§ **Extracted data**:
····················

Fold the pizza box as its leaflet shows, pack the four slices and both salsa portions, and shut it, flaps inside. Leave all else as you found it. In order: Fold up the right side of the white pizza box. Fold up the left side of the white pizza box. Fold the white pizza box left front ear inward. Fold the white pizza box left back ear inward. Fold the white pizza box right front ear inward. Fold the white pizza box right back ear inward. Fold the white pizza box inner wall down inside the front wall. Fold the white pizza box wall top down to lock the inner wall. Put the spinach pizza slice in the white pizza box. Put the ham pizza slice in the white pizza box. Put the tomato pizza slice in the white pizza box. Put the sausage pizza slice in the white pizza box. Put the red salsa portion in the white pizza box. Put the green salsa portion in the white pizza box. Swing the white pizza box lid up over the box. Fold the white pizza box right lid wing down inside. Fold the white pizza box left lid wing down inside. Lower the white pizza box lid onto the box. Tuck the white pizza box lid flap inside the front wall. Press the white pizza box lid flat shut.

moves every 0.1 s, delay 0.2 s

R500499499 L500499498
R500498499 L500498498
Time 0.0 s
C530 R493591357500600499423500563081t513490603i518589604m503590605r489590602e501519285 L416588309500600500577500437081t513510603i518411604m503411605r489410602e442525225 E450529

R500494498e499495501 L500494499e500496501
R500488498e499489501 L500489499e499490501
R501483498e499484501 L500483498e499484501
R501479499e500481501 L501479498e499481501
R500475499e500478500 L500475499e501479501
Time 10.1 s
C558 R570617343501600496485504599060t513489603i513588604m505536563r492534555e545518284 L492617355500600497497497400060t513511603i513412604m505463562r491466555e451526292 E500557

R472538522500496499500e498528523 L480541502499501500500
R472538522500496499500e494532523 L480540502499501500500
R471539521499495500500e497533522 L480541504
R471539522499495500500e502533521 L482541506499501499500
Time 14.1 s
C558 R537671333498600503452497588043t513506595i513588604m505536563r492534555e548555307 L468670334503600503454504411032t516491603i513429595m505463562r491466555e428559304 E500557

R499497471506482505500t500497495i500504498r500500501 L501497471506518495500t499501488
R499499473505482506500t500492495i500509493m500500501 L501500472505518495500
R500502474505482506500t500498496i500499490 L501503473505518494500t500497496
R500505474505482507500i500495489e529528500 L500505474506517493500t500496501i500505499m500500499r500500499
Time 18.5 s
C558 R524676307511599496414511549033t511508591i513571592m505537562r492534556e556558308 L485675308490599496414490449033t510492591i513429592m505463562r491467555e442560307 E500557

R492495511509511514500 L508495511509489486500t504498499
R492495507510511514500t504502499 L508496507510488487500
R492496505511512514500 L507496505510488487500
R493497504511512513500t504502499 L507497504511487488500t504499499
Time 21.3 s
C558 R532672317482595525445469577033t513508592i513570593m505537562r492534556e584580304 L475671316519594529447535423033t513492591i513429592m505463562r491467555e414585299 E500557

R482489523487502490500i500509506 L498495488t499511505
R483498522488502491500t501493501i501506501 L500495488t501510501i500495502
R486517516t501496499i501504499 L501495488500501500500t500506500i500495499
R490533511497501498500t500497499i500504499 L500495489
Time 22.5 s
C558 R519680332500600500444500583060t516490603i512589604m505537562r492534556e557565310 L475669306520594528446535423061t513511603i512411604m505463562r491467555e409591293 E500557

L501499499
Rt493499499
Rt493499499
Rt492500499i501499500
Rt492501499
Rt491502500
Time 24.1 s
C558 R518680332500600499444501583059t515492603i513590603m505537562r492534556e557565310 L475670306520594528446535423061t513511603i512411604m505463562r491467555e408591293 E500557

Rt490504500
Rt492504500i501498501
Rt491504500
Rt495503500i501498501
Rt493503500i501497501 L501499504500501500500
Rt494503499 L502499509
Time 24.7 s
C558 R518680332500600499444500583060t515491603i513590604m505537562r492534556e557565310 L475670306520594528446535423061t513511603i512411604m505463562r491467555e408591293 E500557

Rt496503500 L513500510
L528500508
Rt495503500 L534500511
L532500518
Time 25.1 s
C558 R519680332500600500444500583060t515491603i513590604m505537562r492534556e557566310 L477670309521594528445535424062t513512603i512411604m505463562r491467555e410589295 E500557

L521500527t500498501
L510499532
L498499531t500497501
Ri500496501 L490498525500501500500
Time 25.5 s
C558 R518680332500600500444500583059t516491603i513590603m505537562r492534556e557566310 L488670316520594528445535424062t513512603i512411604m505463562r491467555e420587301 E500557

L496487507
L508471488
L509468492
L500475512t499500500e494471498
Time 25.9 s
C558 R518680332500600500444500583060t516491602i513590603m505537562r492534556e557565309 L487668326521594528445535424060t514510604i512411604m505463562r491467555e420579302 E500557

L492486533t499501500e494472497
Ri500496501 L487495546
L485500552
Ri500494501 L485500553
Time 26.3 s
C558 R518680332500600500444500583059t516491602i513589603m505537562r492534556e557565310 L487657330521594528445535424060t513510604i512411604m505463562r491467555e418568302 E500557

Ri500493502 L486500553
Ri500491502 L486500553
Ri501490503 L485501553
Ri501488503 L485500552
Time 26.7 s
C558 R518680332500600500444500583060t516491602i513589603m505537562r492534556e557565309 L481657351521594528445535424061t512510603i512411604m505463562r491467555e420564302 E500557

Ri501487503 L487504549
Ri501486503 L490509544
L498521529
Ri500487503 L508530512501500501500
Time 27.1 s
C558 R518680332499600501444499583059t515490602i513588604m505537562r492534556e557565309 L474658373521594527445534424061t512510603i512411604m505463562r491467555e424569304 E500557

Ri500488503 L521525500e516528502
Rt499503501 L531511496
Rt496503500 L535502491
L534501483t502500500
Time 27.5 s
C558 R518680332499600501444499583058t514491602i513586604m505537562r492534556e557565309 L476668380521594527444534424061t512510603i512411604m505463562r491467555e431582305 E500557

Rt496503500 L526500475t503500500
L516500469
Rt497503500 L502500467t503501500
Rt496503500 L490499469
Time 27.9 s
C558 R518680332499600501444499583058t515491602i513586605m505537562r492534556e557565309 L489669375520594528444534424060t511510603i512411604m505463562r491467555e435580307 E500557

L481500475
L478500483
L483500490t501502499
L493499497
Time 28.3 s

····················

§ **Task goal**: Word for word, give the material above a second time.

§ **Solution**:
Fold the pizza box as its leaflet shows, pack the four slices and both salsa portions, and shut it, flaps inside. Leave all else as you found it. In order: Fold up the right side of the white pizza box. Fold up the left side of the white pizza box. Fold the white pizza box left front ear inward. Fold the white pizza box left back ear inward. Fold the white pizza box right front ear inward. Fold the white pizza box right back ear inward. Fold the white pizza box inner wall down inside the front wall. Fold the white pizza box wall top down to lock the inner wall. Put the spinach pizza slice in the white pizza box. Put the ham pizza slice in the white pizza box. Put the tomato pizza slice in the white pizza box. Put the sausage pizza slice in the white pizza box. Put the red salsa portion in the white pizza box. Put the green salsa portion in the white pizza box. Swing the white pizza box lid up over the box. Fold the white pizza box right lid wing down inside. Fold the white pizza box left lid wing down inside. Lower the white pizza box lid onto the box. Tuck the white pizza box lid flap inside the front wall. Press the white pizza box lid flat shut.

moves every 0.1 s, delay 0.2 s

R500499499 L500499498
R500498499 L500498498
Time 0.0 s
C530 R493591357500600499423500563081t513490603i518589604m503590605r489590602e501519285 L416588309500600500577500437081t513510603i518411604m503411605r489410602e442525225 E450529

R500494498e499495501 L500494499e500496501
R500488498e499489501 L500489499e499490501
R501483498e499484501 L500483498e499484501
R501479499e500481501 L501479498e499481501
R500475499e500478500 L500475499e501479501
Time 10.1 s
C558 R570617343501600496485504599060t513489603i513588604m505536563r492534555e545518284 L492617355500600497497497400060t513511603i513412604m505463562r491466555e451526292 E500557

R472538522500496499500e498528523 L480541502499501500500
R472538522500496499500e494532523 L480540502499501500500
R471539521499495500500e497533522 L480541504
R471539522499495500500e502533521 L482541506499501499500
Time 14.1 s
C558 R537671333498600503452497588043t513506595i513588604m505536563r492534555e548555307 L468670334503600503454504411032t516491603i513429595m505463562r491466555e428559304 E500557

R499497471506482505500t500497495i500504498r500500501 L501497471506518495500t499501488
R499499473505482506500t500492495i500509493m500500501 L501500472505518495500
R500502474505482506500t500498496i500499490 L501503473505518494500t500497496
R500505474505482507500i500495489e529528500 L500505474506517493500t500496501i500505499m500500499r500500499
Time 18.5 s
C558 R524676307511599496414511549033t511508591i513571592m505537562r492534556e556558308 L485675308490599496414490449033t510492591i513429592m505463562r491467555e442560307 E500557

R492495511509511514500 L508495511509489486500t504498499
R492495507510511514500t504502499 L508496507510488487500
R492496505511512514500 L507496505510488487500
R493497504511512513500t504502499 L507497504511487488500t504499499
Time 21.3 s
C558 R532672317482595525445469577033t513508592i513570593m505537562r492534556e584580304 L475671316519594529447535423033t513492591i513429592m505463562r491467555e414585299 E500557

R482489523487502490500i500509506 L498495488t499511505
R483498522488502491500t501493501i501506501 L500495488t501510501i500495502
R486517516t501496499i501504499 L501495488500501500500t500506500i500495499
R490533511497501498500t500497499i500504499 L500495489
Time 22.5 s
C558 R519680332500600500444500583060t516490603i512589604m505537562r492534556e557565310 L475669306520594528446535423061t513511603i512411604m505463562r491467555e409591293 E500557

L501499499
Rt493499499
Rt493499499
Rt492500499i501499500
Rt492501499
Rt491502500
Time 24.1 s
C558 R518680332500600499444501583059t515492603i513590603m505537562r492534556e557565310 L475670306520594528446535423061t513511603i512411604m505463562r491467555e408591293 E500557

Rt490504500
Rt492504500i501498501
Rt491504500
Rt495503500i501498501
Rt493503500i501497501 L501499504500501500500
Rt494503499 L502499509
Time 24.7 s
C558 R518680332500600499444500583060t515491603i513590604m505537562r492534556e557565310 L475670306520594528446535423061t513511603i512411604m505463562r491467555e408591293 E500557

Rt496503500 L513500510
L528500508
Rt495503500 L534500511
L532500518
Time 25.1 s
C558 R519680332500600500444500583060t515491603i513590604m505537562r492534556e557566310 L477670309521594528445535424062t513512603i512411604m505463562r491467555e410589295 E500557

L521500527t500498501
L510499532
L498499531t500497501
Ri500496501 L490498525500501500500
Time 25.5 s
C558 R518680332500600500444500583059t516491603i513590603m505537562r492534556e557566310 L488670316520594528445535424062t513512603i512411604m505463562r491467555e420587301 E500557

L496487507
L508471488
L509468492
L500475512t499500500e494471498
Time 25.9 s
C558 R518680332500600500444500583060t516491602i513590603m505537562r492534556e557565309 L487668326521594528445535424060t514510604i512411604m505463562r491467555e420579302 E500557

L492486533t499501500e494472497
Ri500496501 L487495546
L485500552
Ri500494501 L485500553
Time 26.3 s
C558 R518680332500600500444500583059t516491602i513589603m505537562r492534556e557565310 L487657330521594528445535424060t513510604i512411604m505463562r491467555e418568302 E500557

Ri500493502 L486500553
Ri500491502 L486500553
Ri501490503 L485501553
Ri501488503 L485500552
Time 26.7 s
C558 R518680332500600500444500583060t516491602i513589603m505537562r492534556e557565309 L481657351521594528445535424061t512510603i512411604m505463562r491467555e420564302 E500557

Ri501487503 L487504549
Ri501486503 L490509544
L498521529
Ri500487503 L508530512501500501500
Time 27.1 s
C558 R518680332499600501444499583059t515490602i513588604m505537562r492534556e557565309 L474658373521594527445534424061t512510603i512411604m505463562r491467555e424569304 E500557

Ri500488503 L521525500e516528502
Rt499503501 L531511496
Rt496503500 L535502491
L534501483t502500500
Time 27.5 s
C558 R518680332499600501444499583058t514491602i513586604m505537562r492534556e557565309 L476668380521594527444534424061t512510603i512411604m505463562r491467555e431582305 E500557

Rt496503500 L526500475t503500500
L516500469
Rt497503500 L502500467t503501500
Rt496503500 L490499469
Time 27.9 s
C558 R518680332499600501444499583058t515491602i513586605m505537562r492534556e557565309 L489669375520594528444534424060t511510603i512411604m505463562r491467555e435580307 E500557

L481500475
L478500483
L483500490t501502499
L493499497
Time 28.3 s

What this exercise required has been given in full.